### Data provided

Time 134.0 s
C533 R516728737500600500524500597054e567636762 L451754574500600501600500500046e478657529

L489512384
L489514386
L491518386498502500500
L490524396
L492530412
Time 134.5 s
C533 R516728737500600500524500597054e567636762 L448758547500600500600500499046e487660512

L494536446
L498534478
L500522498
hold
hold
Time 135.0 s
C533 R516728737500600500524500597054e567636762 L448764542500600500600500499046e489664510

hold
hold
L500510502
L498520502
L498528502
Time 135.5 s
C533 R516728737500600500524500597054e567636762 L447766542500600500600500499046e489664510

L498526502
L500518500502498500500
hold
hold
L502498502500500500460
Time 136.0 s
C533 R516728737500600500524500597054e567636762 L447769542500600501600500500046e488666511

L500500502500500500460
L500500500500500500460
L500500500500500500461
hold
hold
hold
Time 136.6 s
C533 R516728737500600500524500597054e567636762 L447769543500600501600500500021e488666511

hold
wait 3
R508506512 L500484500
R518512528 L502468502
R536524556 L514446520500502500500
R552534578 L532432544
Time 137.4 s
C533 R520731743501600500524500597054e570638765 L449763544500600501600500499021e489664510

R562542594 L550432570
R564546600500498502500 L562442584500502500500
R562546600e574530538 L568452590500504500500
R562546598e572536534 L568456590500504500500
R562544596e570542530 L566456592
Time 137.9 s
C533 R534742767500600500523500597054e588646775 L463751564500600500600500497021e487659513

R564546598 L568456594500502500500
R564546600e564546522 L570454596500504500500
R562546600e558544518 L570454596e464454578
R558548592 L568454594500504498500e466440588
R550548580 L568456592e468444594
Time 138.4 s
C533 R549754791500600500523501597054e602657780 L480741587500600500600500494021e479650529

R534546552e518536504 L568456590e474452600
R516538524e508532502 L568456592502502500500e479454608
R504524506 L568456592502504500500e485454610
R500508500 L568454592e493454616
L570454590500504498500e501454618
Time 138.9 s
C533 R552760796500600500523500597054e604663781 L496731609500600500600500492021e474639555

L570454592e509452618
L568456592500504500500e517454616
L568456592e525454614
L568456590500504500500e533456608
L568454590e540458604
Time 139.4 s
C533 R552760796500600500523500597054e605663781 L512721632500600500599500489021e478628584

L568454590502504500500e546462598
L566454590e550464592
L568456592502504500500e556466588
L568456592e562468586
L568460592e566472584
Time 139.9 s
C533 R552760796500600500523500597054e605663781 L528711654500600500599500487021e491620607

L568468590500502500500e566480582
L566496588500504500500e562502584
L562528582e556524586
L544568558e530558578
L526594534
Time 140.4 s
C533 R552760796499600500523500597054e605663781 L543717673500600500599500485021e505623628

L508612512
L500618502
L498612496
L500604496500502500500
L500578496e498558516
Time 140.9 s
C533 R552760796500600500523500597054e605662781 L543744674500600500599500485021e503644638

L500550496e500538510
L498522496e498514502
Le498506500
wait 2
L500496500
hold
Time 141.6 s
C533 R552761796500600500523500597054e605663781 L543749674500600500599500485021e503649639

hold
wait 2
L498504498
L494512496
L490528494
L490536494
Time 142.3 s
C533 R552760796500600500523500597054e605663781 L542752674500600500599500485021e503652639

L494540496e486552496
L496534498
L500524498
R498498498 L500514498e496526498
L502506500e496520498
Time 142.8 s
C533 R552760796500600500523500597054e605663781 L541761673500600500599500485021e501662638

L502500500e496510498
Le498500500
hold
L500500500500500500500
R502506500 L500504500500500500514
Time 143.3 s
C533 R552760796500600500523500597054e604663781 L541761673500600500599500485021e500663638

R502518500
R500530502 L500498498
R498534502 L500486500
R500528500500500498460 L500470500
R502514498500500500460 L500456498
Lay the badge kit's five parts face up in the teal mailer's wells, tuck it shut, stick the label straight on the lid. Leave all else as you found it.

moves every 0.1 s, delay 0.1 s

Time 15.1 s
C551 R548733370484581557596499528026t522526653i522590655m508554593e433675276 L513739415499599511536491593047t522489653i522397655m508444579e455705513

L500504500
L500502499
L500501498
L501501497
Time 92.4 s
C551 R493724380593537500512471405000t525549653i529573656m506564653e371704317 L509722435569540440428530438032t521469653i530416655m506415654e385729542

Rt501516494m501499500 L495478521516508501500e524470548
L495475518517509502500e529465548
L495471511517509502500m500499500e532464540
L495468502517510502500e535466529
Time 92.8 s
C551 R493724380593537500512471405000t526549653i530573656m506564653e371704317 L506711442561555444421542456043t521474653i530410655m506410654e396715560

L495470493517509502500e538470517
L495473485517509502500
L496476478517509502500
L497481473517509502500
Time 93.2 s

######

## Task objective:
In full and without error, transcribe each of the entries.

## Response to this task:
Time 134.0 s
C533 R516728737500600500524500597054e567636762 L451754574500600501600500500046e478657529

L489512384
L489514386
L491518386498502500500
L490524396
L492530412
Time 134.5 s
C533 R516728737500600500524500597054e567636762 L448758547500600500600500499046e487660512

L494536446
L498534478
L500522498
hold
hold
Time 135.0 s
C533 R516728737500600500524500597054e567636762 L448764542500600500600500499046e489664510

hold
hold
L500510502
L498520502
L498528502
Time 135.5 s
C533 R516728737500600500524500597054e567636762 L447766542500600500600500499046e489664510

L498526502
L500518500502498500500
hold
hold
L502498502500500500460
Time 136.0 s
C533 R516728737500600500524500597054e567636762 L447769542500600501600500500046e488666511

L500500502500500500460
L500500500500500500460
L500500500500500500461
hold
hold
hold
Time 136.6 s
C533 R516728737500600500524500597054e567636762 L447769543500600501600500500021e488666511

hold
wait 3
R508506512 L500484500
R518512528 L502468502
R536524556 L514446520500502500500
R552534578 L532432544
Time 137.4 s
C533 R520731743501600500524500597054e570638765 L449763544500600501600500499021e489664510

R562542594 L550432570
R564546600500498502500 L562442584500502500500
R562546600e574530538 L568452590500504500500
R562546598e572536534 L568456590500504500500
R562544596e570542530 L566456592
Time 137.9 s
C533 R534742767500600500523500597054e588646775 L463751564500600500600500497021e487659513

R564546598 L568456594500502500500
R564546600e564546522 L570454596500504500500
R562546600e558544518 L570454596e464454578
R558548592 L568454594500504498500e466440588
R550548580 L568456592e468444594
Time 138.4 s
C533 R549754791500600500523501597054e602657780 L480741587500600500600500494021e479650529

R534546552e518536504 L568456590e474452600
R516538524e508532502 L568456592502502500500e479454608
R504524506 L568456592502504500500e485454610
R500508500 L568454592e493454616
L570454590500504498500e501454618
Time 138.9 s
C533 R552760796500600500523500597054e604663781 L496731609500600500600500492021e474639555

L570454592e509452618
L568456592500504500500e517454616
L568456592e525454614
L568456590500504500500e533456608
L568454590e540458604
Time 139.4 s
C533 R552760796500600500523500597054e605663781 L512721632500600500599500489021e478628584

L568454590502504500500e546462598
L566454590e550464592
L568456592502504500500e556466588
L568456592e562468586
L568460592e566472584
Time 139.9 s
C533 R552760796500600500523500597054e605663781 L528711654500600500599500487021e491620607

L568468590500502500500e566480582
L566496588500504500500e562502584
L562528582e556524586
L544568558e530558578
L526594534
Time 140.4 s
C533 R552760796499600500523500597054e605663781 L543717673500600500599500485021e505623628

L508612512
L500618502
L498612496
L500604496500502500500
L500578496e498558516
Time 140.9 s
C533 R552760796500600500523500597054e605662781 L543744674500600500599500485021e503644638

L500550496e500538510
L498522496e498514502
Le498506500
wait 2
L500496500
hold
Time 141.6 s
C533 R552761796500600500523500597054e605663781 L543749674500600500599500485021e503649639

hold
wait 2
L498504498
L494512496
L490528494
L490536494
Time 142.3 s
C533 R552760796500600500523500597054e605663781 L542752674500600500599500485021e503652639

L494540496e486552496
L496534498
L500524498
R498498498 L500514498e496526498
L502506500e496520498
Time 142.8 s
C533 R552760796500600500523500597054e605663781 L541761673500600500599500485021e501662638

L502500500e496510498
Le498500500
hold
L500500500500500500500
R502506500 L500504500500500500514
Time 143.3 s
C533 R552760796500600500523500597054e604663781 L541761673500600500599500485021e500663638

R502518500
R500530502 L500498498
R498534502 L500486500
R500528500500500498460 L500470500
R502514498500500500460 L500456498
Lay the badge kit's five parts face up in the teal mailer's wells, tuck it shut, stick the label straight on the lid. Leave all else as you found it.

moves every 0.1 s, delay 0.1 s

Time 15.1 s
C551 R548733370484581557596499528026t522526653i522590655m508554593e433675276 L513739415499599511536491593047t522489653i522397655m508444579e455705513

L500504500
L500502499
L500501498
L501501497
Time 92.4 s
C551 R493724380593537500512471405000t525549653i529573656m506564653e371704317 L509722435569540440428530438032t521469653i530416655m506415654e385729542

Rt501516494m501499500 L495478521516508501500e524470548
L495475518517509502500e529465548
L495471511517509502500m500499500e532464540
L495468502517510502500e535466529
Time 92.8 s
C551 R493724380593537500512471405000t526549653i530573656m506564653e371704317 L506711442561555444421542456043t521474653i530410655m506410654e396715560

L495470493517509502500e538470517
L495473485517509502500
L496476478517509502500
L497481473517509502500
Time 93.2 s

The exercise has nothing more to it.